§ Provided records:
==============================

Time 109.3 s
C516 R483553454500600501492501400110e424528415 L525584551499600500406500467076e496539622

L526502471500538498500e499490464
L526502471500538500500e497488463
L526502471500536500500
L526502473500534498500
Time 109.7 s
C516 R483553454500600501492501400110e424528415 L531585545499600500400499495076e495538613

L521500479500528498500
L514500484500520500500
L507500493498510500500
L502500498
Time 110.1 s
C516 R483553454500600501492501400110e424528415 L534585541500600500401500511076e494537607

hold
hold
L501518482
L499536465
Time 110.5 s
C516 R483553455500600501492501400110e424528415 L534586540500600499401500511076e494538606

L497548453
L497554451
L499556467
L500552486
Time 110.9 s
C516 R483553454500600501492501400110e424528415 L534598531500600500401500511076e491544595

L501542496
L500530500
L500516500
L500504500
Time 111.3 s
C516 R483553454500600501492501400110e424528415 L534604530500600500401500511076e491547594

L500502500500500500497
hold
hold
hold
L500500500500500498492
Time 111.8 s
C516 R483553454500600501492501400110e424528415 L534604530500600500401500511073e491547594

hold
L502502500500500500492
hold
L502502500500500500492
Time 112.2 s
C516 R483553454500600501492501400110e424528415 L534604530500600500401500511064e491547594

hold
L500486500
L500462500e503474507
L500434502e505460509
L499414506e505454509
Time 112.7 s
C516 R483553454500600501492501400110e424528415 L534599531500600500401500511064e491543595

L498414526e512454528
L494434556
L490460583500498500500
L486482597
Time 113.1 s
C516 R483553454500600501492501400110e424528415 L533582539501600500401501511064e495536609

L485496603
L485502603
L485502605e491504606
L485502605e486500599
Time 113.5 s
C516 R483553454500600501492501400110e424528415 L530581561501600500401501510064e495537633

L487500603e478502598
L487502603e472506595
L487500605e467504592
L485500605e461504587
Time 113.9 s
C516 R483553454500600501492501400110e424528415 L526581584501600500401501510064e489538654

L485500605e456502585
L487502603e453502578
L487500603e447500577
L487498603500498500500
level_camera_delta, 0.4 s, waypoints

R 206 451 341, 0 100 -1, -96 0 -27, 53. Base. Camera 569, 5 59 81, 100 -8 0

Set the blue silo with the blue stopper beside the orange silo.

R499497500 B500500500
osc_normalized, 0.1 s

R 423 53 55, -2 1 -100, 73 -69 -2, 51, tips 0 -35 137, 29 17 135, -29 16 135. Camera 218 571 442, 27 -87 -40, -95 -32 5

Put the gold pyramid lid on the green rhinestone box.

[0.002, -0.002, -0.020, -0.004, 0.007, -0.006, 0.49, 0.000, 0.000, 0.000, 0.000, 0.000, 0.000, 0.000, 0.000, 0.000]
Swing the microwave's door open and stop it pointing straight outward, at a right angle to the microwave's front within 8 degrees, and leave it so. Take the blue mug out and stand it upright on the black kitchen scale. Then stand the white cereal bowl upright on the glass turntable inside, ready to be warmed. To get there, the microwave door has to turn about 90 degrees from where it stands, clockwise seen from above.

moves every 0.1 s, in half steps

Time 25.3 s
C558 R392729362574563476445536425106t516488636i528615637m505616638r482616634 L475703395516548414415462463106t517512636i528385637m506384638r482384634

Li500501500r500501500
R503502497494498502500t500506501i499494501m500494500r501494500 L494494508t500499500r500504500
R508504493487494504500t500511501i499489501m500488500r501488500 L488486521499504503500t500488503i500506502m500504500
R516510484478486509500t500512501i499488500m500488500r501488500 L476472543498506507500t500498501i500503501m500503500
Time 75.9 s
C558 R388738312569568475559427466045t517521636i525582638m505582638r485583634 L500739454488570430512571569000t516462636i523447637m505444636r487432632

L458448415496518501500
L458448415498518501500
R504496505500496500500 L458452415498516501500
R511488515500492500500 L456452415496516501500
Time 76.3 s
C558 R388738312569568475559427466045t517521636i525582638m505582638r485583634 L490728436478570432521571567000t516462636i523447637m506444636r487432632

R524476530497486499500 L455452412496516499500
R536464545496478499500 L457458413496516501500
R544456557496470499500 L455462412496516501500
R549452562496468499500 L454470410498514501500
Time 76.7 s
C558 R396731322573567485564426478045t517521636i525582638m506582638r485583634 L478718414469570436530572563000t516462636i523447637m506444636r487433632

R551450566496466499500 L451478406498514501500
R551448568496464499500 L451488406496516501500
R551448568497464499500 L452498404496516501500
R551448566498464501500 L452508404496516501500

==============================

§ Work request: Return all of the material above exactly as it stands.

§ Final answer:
Time 109.3 s
C516 R483553454500600501492501400110e424528415 L525584551499600500406500467076e496539622

L526502471500538498500e499490464
L526502471500538500500e497488463
L526502471500536500500
L526502473500534498500
Time 109.7 s
C516 R483553454500600501492501400110e424528415 L531585545499600500400499495076e495538613

L521500479500528498500
L514500484500520500500
L507500493498510500500
L502500498
Time 110.1 s
C516 R483553454500600501492501400110e424528415 L534585541500600500401500511076e494537607

hold
hold
L501518482
L499536465
Time 110.5 s
C516 R483553455500600501492501400110e424528415 L534586540500600499401500511076e494538606

L497548453
L497554451
L499556467
L500552486
Time 110.9 s
C516 R483553454500600501492501400110e424528415 L534598531500600500401500511076e491544595

L501542496
L500530500
L500516500
L500504500
Time 111.3 s
C516 R483553454500600501492501400110e424528415 L534604530500600500401500511076e491547594

L500502500500500500497
hold
hold
hold
L500500500500500498492
Time 111.8 s
C516 R483553454500600501492501400110e424528415 L534604530500600500401500511073e491547594

hold
L502502500500500500492
hold
L502502500500500500492
Time 112.2 s
C516 R483553454500600501492501400110e424528415 L534604530500600500401500511064e491547594

hold
L500486500
L500462500e503474507
L500434502e505460509
L499414506e505454509
Time 112.7 s
C516 R483553454500600501492501400110e424528415 L534599531500600500401500511064e491543595

L498414526e512454528
L494434556
L490460583500498500500
L486482597
Time 113.1 s
C516 R483553454500600501492501400110e424528415 L533582539501600500401501511064e495536609

L485496603
L485502603
L485502605e491504606
L485502605e486500599
Time 113.5 s
C516 R483553454500600501492501400110e424528415 L530581561501600500401501510064e495537633

L487500603e478502598
L487502603e472506595
L487500605e467504592
L485500605e461504587
Time 113.9 s
C516 R483553454500600501492501400110e424528415 L526581584501600500401501510064e489538654

L485500605e456502585
L487502603e453502578
L487500603e447500577
L487498603500498500500
level_camera_delta, 0.4 s, waypoints

R 206 451 341, 0 100 -1, -96 0 -27, 53. Base. Camera 569, 5 59 81, 100 -8 0

Set the blue silo with the blue stopper beside the orange silo.

R499497500 B500500500
osc_normalized, 0.1 s

R 423 53 55, -2 1 -100, 73 -69 -2, 51, tips 0 -35 137, 29 17 135, -29 16 135. Camera 218 571 442, 27 -87 -40, -95 -32 5

Put the gold pyramid lid on the green rhinestone box.

[0.002, -0.002, -0.020, -0.004, 0.007, -0.006, 0.49, 0.000, 0.000, 0.000, 0.000, 0.000, 0.000, 0.000, 0.000, 0.000]
Swing the microwave's door open and stop it pointing straight outward, at a right angle to the microwave's front within 8 degrees, and leave it so. Take the blue mug out and stand it upright on the black kitchen scale. Then stand the white cereal bowl upright on the glass turntable inside, ready to be warmed. To get there, the microwave door has to turn about 90 degrees from where it stands, clockwise seen from above.

moves every 0.1 s, in half steps

Time 25.3 s
C558 R392729362574563476445536425106t516488636i528615637m505616638r482616634 L475703395516548414415462463106t517512636i528385637m506384638r482384634

Li500501500r500501500
R503502497494498502500t500506501i499494501m500494500r501494500 L494494508t500499500r500504500
R508504493487494504500t500511501i499489501m500488500r501488500 L488486521499504503500t500488503i500506502m500504500
R516510484478486509500t500512501i499488500m500488500r501488500 L476472543498506507500t500498501i500503501m500503500
Time 75.9 s
C558 R388738312569568475559427466045t517521636i525582638m505582638r485583634 L500739454488570430512571569000t516462636i523447637m505444636r487432632

L458448415496518501500
L458448415498518501500
R504496505500496500500 L458452415498516501500
R511488515500492500500 L456452415496516501500
Time 76.3 s
C558 R388738312569568475559427466045t517521636i525582638m505582638r485583634 L490728436478570432521571567000t516462636i523447637m506444636r487432632

R524476530497486499500 L455452412496516499500
R536464545496478499500 L457458413496516501500
R544456557496470499500 L455462412496516501500
R549452562496468499500 L454470410498514501500
Time 76.7 s
C558 R396731322573567485564426478045t517521636i525582638m506582638r485583634 L478718414469570436530572563000t516462636i523447637m506444636r487433632

R551450566496466499500 L451478406498514501500
R551448568496464499500 L451488406496516501500
R551448568497464499500 L452498404496516501500
R551448566498464501500 L452508404496516501500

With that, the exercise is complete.